У Анныча захолонуло сердце:
— Давай уж все зараз выкладывай.
— Старик я вот, — отдавался его голос под крышей низкой каморки и тек страстным потоком в темь, — обличье мое показывает, будто я телом крепок, устойчив рукой и ногой, а душа, погляди, раскалена, душа, ровно пиявка, она сосет и сосет. Своенравен я, в отца весь! Лета, они в нашем возрасте, Яков, люто катючие. Помилуй мя, боже, по велицей милости твоей!.. Человека многое тревожит, ежели душе волю думать дашь. К примеру, как же без бога-то? Всякую, скажем так, мразь учинит человек над другим человеком, и все это как с полой водой[101] — ни ответу, ни спросу, коли только под людской суд не попал. Без бога притом же заступника за бедных нету. Кто бедному воздаст? Ан бог-то и есть. И он велит воздавать. И воздаст. Есть правда на земле.
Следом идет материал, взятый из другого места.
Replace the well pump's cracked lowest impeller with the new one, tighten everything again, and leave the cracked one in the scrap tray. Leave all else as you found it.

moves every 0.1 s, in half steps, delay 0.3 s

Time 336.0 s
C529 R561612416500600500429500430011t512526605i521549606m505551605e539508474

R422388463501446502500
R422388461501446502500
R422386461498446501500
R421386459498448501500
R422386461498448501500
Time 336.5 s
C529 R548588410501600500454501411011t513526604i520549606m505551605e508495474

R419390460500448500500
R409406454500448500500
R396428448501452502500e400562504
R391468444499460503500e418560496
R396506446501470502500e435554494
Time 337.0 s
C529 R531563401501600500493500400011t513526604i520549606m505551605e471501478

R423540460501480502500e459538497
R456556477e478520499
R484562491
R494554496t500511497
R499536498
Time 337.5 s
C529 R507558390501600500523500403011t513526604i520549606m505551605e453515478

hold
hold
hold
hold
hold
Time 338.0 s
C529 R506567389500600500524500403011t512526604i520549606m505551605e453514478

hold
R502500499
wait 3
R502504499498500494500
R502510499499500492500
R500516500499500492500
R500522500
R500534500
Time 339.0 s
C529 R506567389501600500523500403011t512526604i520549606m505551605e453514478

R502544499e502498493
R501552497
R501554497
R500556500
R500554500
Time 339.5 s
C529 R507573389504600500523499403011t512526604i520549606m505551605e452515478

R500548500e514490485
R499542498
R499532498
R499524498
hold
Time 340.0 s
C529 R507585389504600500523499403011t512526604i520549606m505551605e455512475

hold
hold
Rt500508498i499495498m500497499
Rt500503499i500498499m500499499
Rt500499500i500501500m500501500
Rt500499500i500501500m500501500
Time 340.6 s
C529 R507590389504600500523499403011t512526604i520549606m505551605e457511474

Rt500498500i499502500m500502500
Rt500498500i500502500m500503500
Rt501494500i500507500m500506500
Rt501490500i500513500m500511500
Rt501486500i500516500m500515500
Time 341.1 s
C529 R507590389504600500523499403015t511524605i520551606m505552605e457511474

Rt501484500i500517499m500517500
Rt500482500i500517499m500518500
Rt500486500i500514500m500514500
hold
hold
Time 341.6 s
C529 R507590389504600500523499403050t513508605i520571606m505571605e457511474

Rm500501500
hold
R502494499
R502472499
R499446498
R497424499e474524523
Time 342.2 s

Он приблизился к Аннычу и хотя никого тут не было, сказал тихо, на ухо:
— Теперь пришло время. Отцовскому наследству и ты наследник.
— Отец мне не оставлял ничего. И в завещании словом не обмолвился.
— Он не обмолвился. Но бог-от? Он меня вразумил. Так вот с сего часа твоя половина в моем добре. И земли, и денег, и одежды, и утвари, и недвижимой собственности — половина. Завтра я тебе и раздельный акт вручу. Я его уж заготовил. Как хочешь, так и поступай: или со мной на паях будем вместе хозяйство вести, или получай свою долю и раздувай свое дело самолично.
«Какой ход!» — пронеслось у Анныча в голове.
— Конечно, мозги твои политикой испорчены, — продолжал Канашев. — И за сердечной добротой ты уже ищешь корысть. Дескать, в суде, я все равно прогорю и мельница отойдет вся к нам: так не лучше ли мне уступить тебе сейчас же ее половину. Дескать, разделить наследство с тобой — значит, избавиться от главного врага на селе. Разрушить артель. Напакостить Советской власти. Вон куда твои мысли идут. Я вижу. Но все это — чепуха! Артель ваша и без того разрушится. Ведь еще при комбедах коммуну ты создавал: помещика ограбили, инвентарь его попортили, здания разрушили, землю загадили и разбрелись в разные стороны, как тараканы. Дальше. Мельницу и все движимое добро я сейчас же в деньги превращу, в богатство невидимое, и тогда попробуй определи его. Нет, не хитростью я руковожусь, а единственно братской любовью. Хочу похерить хоть с опозданием несправедливость, учиненную тебе и твоей матери нашим отцом.
— Я совестью не торгую, Егор. И то прими в расчет, что самое несправедливое и подозрительное дело всегда имеет внешнее подобие справедливости. Почему ты не вспомнил о несправедливости раньше? Бывали дни, когда мои дети ложились спать голодными. Помнишь, в пятом году жандармы пороли за помещика? Ты был в стороне.
Опять наступила пауза.
— Выходит кровь на кровь идет, — вздохнув, произнес Канашев. — Как в писании: брат Каин убивает Авеля. Исповедуешь древний закон... Око за око, зуб за зуб.
— У нас, Егор, свой закон: делая поступок, оглядывайся, как его примет твой враг... Вообще-то мы не мстим. У нас классовая политика.
Помолчали, тяжело помолчали.
Анныч поднялся и сказал:
— Прощай, Егор.
— Прощай, брательник, — ответил Канашев.
Вышли во двор.
— Царица небесная, темень какая. Ночевал бы, — сказал как бы между прочим Канашев.